PARTNERSHIPS
Volkswagen and Elli launch V2G in Germany, letting fleet EVs trade grid energy and earn up to €900 a year
12 May 2026

From the final quarter of 2026, the German carmaker and its energy arm, Elli, will allow drivers to sell electricity from parked vehicles back into the grid. Owners of enrolled cars could earn as much as €900 a year, provided they are willing to let Elli trade their battery capacity on wholesale power markets.
The idea behind vehicle-to-grid, or V2G, has existed for years. The obstacle was not technical. Volkswagen’s ID. range has supported bidirectional charging since 2023. The problem was regulation. Germany only removed key barriers to commercial deployment in late 2025, after years of hesitation over metering rules and grid participation.
That delay may now look costly. Europe’s electricity networks are becoming more dependent on intermittent renewable power, while electric vehicles are multiplying rapidly.
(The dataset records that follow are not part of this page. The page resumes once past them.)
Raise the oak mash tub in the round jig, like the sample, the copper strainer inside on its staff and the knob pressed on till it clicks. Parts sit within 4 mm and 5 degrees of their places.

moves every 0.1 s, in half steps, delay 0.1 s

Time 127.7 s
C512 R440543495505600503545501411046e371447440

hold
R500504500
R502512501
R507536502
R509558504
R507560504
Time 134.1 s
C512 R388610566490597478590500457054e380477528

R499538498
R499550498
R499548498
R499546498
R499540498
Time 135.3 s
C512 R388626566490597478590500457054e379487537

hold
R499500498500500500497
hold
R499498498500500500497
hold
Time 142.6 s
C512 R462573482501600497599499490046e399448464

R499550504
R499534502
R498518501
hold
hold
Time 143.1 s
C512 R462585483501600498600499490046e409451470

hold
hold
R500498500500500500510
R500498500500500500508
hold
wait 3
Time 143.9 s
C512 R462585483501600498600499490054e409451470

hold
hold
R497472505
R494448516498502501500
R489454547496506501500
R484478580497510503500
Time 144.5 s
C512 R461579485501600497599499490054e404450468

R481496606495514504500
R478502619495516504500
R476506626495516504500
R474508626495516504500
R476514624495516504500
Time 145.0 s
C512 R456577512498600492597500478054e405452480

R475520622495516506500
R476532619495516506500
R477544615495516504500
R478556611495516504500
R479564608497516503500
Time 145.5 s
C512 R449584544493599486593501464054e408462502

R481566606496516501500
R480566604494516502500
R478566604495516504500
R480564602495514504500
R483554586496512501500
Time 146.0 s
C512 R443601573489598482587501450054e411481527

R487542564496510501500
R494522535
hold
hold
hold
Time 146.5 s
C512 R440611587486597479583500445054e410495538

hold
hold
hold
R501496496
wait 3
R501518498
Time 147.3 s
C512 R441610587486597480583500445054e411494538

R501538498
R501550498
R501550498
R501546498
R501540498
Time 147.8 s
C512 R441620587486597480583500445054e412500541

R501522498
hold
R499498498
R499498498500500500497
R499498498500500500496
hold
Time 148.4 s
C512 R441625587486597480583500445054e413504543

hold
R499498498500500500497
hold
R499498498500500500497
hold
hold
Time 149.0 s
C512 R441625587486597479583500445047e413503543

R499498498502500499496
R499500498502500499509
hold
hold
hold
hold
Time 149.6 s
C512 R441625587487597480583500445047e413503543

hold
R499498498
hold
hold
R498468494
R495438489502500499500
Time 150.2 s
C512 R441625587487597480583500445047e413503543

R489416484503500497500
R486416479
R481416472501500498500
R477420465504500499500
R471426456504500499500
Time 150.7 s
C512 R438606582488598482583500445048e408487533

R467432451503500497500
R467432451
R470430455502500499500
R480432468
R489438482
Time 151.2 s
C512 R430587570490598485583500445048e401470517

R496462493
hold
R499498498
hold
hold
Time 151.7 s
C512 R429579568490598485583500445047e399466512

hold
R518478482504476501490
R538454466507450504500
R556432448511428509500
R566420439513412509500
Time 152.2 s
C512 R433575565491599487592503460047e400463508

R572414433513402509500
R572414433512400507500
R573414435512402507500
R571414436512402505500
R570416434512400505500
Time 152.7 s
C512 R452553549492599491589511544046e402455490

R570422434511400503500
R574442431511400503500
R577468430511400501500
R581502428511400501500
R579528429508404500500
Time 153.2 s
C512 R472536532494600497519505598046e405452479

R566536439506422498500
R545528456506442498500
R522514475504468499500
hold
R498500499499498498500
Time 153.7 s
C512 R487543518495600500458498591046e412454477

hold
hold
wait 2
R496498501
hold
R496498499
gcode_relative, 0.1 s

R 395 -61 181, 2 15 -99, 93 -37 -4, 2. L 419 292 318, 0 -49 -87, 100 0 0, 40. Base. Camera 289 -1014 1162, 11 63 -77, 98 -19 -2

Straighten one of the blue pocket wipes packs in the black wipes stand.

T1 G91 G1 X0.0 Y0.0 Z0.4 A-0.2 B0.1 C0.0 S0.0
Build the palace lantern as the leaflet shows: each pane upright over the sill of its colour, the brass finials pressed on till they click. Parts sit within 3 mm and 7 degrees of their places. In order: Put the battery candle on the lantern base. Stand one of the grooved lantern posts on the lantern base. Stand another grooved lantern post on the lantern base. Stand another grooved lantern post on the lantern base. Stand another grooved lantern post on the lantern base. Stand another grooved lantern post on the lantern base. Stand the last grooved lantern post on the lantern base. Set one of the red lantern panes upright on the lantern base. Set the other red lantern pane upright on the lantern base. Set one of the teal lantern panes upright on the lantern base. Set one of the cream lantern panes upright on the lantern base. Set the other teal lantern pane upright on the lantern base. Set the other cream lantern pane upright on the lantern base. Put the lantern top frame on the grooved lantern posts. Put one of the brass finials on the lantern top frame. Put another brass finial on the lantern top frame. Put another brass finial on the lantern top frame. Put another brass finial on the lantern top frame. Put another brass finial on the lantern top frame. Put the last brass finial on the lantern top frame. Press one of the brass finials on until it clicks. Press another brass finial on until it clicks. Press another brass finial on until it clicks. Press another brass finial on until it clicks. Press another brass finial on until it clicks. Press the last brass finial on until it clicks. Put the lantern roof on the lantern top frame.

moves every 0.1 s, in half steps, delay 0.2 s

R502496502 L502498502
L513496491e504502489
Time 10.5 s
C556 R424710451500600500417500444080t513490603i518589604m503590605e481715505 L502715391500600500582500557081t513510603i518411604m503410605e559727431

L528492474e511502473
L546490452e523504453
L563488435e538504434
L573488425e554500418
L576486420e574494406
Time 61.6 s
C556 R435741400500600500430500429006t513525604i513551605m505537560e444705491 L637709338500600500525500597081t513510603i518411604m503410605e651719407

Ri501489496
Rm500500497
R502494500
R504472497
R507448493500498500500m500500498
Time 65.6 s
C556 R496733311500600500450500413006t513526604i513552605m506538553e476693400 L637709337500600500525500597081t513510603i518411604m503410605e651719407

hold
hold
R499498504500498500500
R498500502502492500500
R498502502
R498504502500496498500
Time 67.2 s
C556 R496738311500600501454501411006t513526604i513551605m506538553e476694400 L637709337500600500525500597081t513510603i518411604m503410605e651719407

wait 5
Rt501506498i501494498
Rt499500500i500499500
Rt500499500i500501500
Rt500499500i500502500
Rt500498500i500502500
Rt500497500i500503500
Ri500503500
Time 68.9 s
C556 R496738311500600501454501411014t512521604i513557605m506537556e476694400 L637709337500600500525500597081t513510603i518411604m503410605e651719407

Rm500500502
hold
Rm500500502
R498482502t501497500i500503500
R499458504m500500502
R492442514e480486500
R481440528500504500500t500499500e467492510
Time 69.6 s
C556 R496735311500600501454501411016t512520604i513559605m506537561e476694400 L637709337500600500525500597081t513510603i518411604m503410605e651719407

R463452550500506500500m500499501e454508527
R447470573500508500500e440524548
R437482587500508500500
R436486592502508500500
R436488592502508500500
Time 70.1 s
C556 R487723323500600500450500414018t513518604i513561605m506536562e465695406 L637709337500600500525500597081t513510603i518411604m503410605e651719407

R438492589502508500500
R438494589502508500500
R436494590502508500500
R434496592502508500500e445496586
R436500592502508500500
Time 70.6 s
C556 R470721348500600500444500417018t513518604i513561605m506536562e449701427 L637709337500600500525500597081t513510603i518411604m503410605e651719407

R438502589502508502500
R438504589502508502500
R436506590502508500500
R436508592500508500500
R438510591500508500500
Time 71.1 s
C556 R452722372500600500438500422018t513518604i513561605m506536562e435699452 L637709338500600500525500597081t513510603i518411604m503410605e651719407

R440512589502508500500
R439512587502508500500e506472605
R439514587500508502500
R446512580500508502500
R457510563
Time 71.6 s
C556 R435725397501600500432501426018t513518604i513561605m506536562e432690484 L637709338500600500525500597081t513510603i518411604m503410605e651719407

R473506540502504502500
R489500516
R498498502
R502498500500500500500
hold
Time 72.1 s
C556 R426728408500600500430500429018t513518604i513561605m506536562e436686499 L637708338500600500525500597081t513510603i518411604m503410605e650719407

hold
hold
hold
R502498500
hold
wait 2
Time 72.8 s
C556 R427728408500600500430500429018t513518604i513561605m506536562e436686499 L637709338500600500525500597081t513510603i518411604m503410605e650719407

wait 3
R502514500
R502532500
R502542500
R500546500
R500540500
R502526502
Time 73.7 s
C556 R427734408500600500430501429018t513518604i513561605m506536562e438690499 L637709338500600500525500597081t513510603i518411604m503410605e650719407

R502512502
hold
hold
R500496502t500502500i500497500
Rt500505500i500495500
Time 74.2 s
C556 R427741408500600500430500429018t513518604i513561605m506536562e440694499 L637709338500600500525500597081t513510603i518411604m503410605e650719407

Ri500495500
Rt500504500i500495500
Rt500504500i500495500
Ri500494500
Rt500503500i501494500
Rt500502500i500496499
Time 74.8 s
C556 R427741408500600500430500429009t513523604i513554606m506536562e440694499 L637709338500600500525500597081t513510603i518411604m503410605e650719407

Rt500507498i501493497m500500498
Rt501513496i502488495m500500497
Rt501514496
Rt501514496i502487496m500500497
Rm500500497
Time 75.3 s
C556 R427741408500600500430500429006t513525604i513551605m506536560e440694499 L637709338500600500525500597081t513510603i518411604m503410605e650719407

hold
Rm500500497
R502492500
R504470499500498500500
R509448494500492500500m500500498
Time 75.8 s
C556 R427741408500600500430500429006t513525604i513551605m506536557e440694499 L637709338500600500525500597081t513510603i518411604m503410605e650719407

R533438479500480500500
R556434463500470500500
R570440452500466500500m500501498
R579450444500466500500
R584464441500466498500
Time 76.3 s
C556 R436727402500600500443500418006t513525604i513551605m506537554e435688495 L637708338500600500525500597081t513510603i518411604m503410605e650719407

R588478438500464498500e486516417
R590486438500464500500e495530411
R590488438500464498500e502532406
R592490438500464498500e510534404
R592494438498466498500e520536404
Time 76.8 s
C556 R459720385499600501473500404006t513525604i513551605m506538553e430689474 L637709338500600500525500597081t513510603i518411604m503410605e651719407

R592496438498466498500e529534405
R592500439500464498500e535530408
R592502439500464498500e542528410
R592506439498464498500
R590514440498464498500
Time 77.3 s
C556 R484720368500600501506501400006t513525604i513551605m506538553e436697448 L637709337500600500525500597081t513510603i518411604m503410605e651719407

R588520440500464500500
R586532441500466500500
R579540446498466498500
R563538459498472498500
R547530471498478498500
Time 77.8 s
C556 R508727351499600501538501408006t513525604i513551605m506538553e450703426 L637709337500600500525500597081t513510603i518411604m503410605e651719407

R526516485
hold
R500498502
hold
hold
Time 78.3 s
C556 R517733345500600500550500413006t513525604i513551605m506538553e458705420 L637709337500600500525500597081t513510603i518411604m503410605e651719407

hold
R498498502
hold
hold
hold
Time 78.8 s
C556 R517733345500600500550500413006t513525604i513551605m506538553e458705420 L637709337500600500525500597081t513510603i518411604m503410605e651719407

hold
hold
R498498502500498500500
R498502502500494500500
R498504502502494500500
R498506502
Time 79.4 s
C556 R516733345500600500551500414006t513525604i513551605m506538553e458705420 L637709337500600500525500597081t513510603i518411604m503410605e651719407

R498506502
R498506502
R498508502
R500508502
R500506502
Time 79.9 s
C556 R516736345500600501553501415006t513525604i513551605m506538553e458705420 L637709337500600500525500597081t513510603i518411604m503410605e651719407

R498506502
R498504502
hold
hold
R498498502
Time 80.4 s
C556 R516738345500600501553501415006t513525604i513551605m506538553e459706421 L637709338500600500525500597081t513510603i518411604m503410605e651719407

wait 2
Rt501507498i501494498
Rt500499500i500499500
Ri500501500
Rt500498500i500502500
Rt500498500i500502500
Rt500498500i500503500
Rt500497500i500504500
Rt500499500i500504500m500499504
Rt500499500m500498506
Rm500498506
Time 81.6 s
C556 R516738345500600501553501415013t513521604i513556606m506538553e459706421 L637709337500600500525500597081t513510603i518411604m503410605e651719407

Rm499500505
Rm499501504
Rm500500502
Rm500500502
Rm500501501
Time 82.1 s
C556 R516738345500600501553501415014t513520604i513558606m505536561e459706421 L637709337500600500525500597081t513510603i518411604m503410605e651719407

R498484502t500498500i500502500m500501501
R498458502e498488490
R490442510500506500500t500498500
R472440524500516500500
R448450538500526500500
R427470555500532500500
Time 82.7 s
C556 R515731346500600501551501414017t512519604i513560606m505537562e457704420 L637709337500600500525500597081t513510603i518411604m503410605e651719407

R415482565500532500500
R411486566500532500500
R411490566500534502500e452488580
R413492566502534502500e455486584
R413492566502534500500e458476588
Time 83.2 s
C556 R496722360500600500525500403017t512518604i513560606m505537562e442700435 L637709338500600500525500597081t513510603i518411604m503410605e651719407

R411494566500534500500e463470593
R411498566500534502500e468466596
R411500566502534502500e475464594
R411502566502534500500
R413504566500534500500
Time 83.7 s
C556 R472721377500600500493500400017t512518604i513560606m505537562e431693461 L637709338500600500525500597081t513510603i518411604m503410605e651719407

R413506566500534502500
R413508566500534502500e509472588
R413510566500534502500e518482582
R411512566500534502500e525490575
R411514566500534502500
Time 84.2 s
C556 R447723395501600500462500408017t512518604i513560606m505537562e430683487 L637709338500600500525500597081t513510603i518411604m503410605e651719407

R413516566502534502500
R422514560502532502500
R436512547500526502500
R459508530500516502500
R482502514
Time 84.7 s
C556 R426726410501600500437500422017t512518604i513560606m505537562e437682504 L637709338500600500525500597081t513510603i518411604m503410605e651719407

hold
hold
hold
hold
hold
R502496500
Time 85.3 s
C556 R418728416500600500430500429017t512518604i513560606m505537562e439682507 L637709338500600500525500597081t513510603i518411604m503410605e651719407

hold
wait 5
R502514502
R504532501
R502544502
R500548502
A parked battery is no longer just idle hardware. It is flexible storage.
Elli aims to turn thousands of connected cars into a virtual power plant. The company already trades electricity on the EPEX Spot exchange and operates stationary storage facilities in Salzgitter. Adding vehicle batteries gives it access to a much larger and more distributed reserve of power. Smart-meter installations are expected within eight to ten weeks of registration opening in June.
For fleet operators, the sums are especially attractive. Delivery vans, utility vehicles and light commercial fleets tend to remain parked overnight while still connected to chargers. That makes them more valuable to electricity traders than privately owned cars, which move unpredictably. Revenue from energy trading could offset part of the higher upfront cost of electrification, altering fleet economics in ways subsidies alone have struggled to achieve.
Others are moving quickly. BMW is developing a similar programme with E.ON, while Ford has partnered with Octopus Energy in Britain. Europe’s carmakers once competed over horsepower. Increasingly, they are competing over who controls the battery after the driver leaves the vehicle behind.
The wider question is whether electricity markets are ready for millions of small traders disguised as cars. Grid operators may welcome the flexibility. Regulators, as usual, will worry about what happens when too many batteries decide to sell power at once.